Глава тридцать первая
Генерал Лафайет – герой великой революции, герой американской войны за независимость, седой, голубоглазый, живой, диктовал своему секретарю Лавассеру письма, в то же время осторожно рассматривая тонкие листки папиросной бумаги, на которых Базар и Манюэль сообщали ему сведения о деятельности южнофранцузской карбонады. Лафайет входит в состав секретного комитета вместе с Буонарроти, Манюэлем, Базаром и четырьмя другими представителями не угасшего, но тлеющего европейского карбонаризма. Манюэль сообщал Лафайету: «Наши друзья потерпели поражение в Петербурге. Дымящаяся кровь русских героев поднимается к небу».
Раздался стук в дверь.
– Разве никого нет в вестибюле? – спросил Лафайет.
– Кажется, я забыл запереть входную дверь, – сказал Лавассер и распахнул кабинет Лафайета.
У входа стоял человек с желтым лицом, измученный, с воспаленными глазами, с кольцами седых волос на висках. В руках был синий лист бумаги – только что вышедший «Монитер универсаль».

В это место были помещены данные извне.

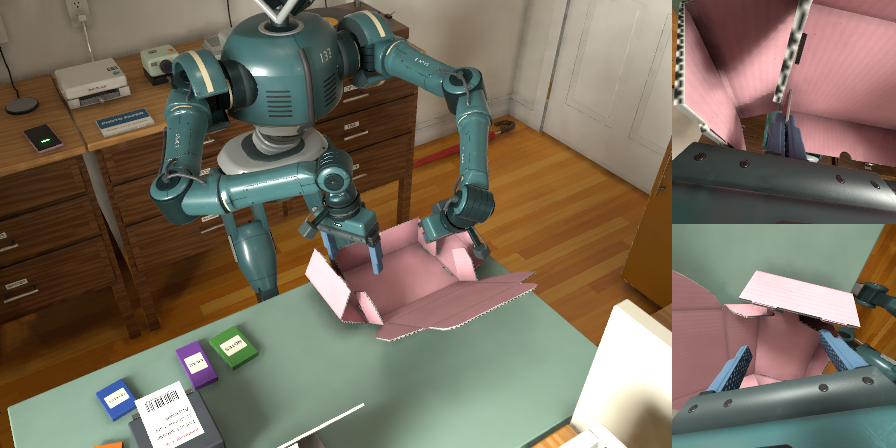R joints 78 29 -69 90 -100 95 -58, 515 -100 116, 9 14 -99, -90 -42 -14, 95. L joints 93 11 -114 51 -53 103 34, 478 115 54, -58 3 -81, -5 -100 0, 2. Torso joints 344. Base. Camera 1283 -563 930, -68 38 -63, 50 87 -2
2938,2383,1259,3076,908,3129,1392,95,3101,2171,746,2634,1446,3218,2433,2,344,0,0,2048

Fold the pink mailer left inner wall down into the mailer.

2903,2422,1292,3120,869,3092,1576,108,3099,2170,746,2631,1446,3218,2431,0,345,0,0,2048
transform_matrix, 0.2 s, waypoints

– Что вам угодно? – спросил Лавассер.
Вошедший смотрел мимо него. Он видел перед собой только Лафайета и по глазам стремился определить, узнает он его или нет. Наконец он переступил порог и, в полном изнеможении бросившись на ближайшее кресло, прохрипел:
– Генерал, я – Николай Тургенев!
Лафайет быстро встал, бросил взгляд, мгновенно понятый Лавассером, и подошел к Тургеневу. Подошел близко-близко, положил ладонь на подлокотник кресла и взял Тургенева за руку.
Лавассер удалился, плотно закрыв дверь.
– Ну, ваши друзья погибли! – сказал Лафайет. – И едва ли скоро можно будет начать снова, – добавил он шепотом.

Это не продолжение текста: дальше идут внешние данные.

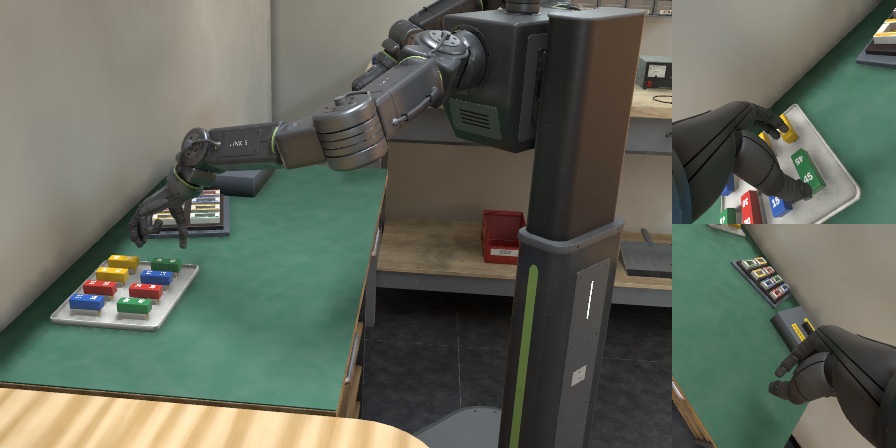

Тургенев дышал с трудом. Лафайет отшвырнул его руку и сказал:
– Ну, успокойтесь, и поговорим о деле.
– Мне нельзя оставаться в Париже, – сказал Тургенев.

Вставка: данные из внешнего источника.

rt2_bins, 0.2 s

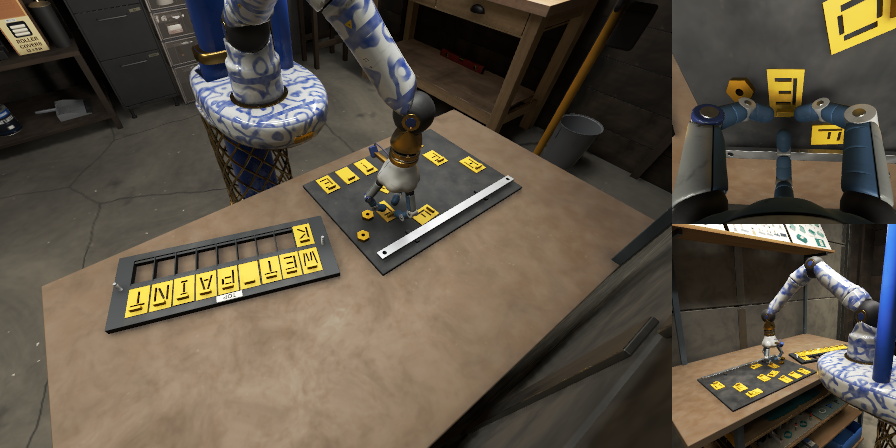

– Конечно, нельзя, – ответил Лафайет. – Вы должны уехать сегодня. Знает ли русский посланник о вашем прибытии?
– Нигде по пути я не оставил никаких адресов. Никто мною не интересовался.
– Посмотрим, – сказал Лафайет и развернул трубку из папиросной бумаги. – Вас ищут по Италии по распоряжению австрийского канцлера – князя Меттерниха; от Неаполя до Белинцоны подняты на ноги все жандармы и вся полиция. Вашим братьям угрожает смерть.
Этого Тургенев не мог вынести. Он закрыл глаза и впал в беспамятство. Лафайет молча ходил по комнате, потом сел за стол и стал писать. Он писал быстро на больших листах почтовой бумаги один и тот же текст. Он просил принять Тургенева, оказать ему гостеприимство «как человеку, заслуживающему всякого внимания». Четырнадцать писем стопкой лежали на столе. Написав адреса, Лафайет вышел в другую комнату и пригласил Лавассера.
– Будьте добры, друг мой, запечатайте эти письма. Я не решаюсь звать врача. Никто не должен знать об этом визите. Предоставим природе северного гражданина самой прийти себе на помощь.
Цветной сургуч запечатал четырнадцать писем. Семь писем – масонским друзьям в Америке и семь – мастерам ордена вольных каменщиков в Лондоне. Вынув из галстука золотую иглу, Лафайет поднял левую руку Тургенева и без церемонии вонзил ему иглу в ладонь. Тургенев поднял глаза с выражением боли.
– Простите, друг, – сказал Лафайет, – не время дремать. Вы должны сегодня же выехать из Парижа. Вот вам письма. Вы поедете в Лондон, предъявите вот эти семь, но начнете действовать не раньше, чем вами будет вручено седьмое письмо. Если положение ваше на Британских островах будет безнадежным, друзья переправят вас в Америку, и там вы предъявите вот эти семь писем. Уверяю вас, вы в безопасности, если сами не захотите себе зла.